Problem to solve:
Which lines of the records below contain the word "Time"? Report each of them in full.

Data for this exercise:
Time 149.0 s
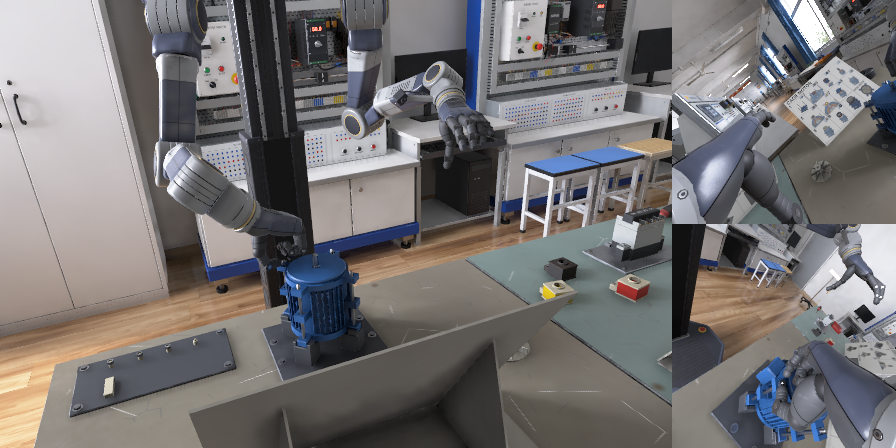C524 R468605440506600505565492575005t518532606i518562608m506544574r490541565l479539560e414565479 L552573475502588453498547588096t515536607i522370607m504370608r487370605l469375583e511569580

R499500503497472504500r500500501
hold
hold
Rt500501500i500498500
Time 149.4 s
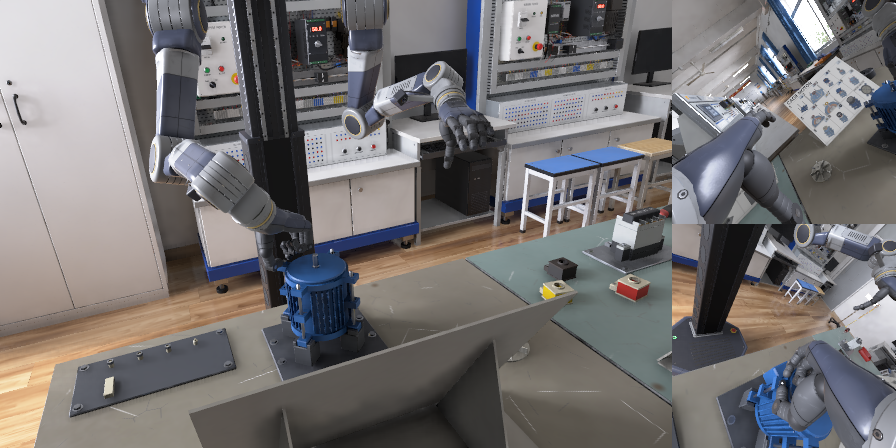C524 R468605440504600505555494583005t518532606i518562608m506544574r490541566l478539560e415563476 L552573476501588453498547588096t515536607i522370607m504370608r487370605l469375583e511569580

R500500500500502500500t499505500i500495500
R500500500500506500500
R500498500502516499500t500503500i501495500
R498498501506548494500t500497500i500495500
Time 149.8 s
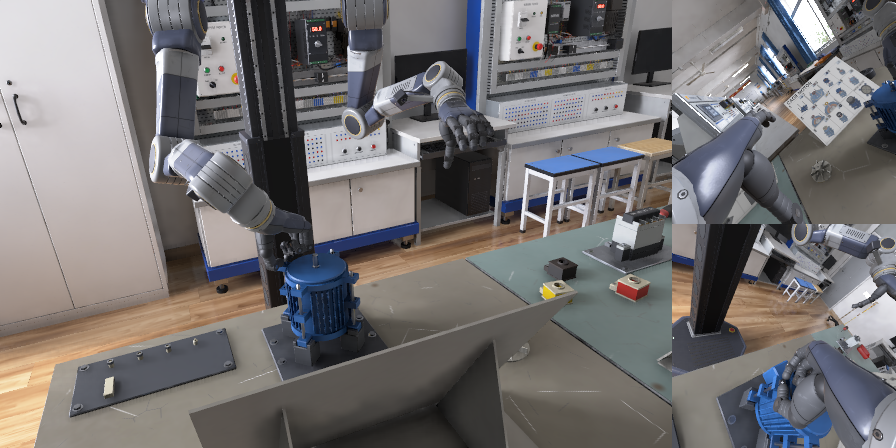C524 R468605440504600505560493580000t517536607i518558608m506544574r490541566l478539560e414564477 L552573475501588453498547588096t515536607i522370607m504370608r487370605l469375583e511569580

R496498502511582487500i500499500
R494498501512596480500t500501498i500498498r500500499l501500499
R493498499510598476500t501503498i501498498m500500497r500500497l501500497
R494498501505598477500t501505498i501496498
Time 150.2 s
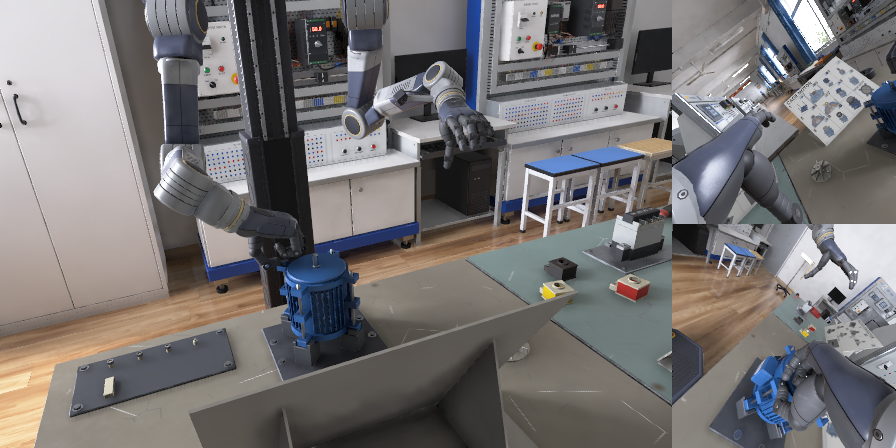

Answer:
Time 149.0 s
Time 149.4 s
Time 149.8 s
Time 150.2 s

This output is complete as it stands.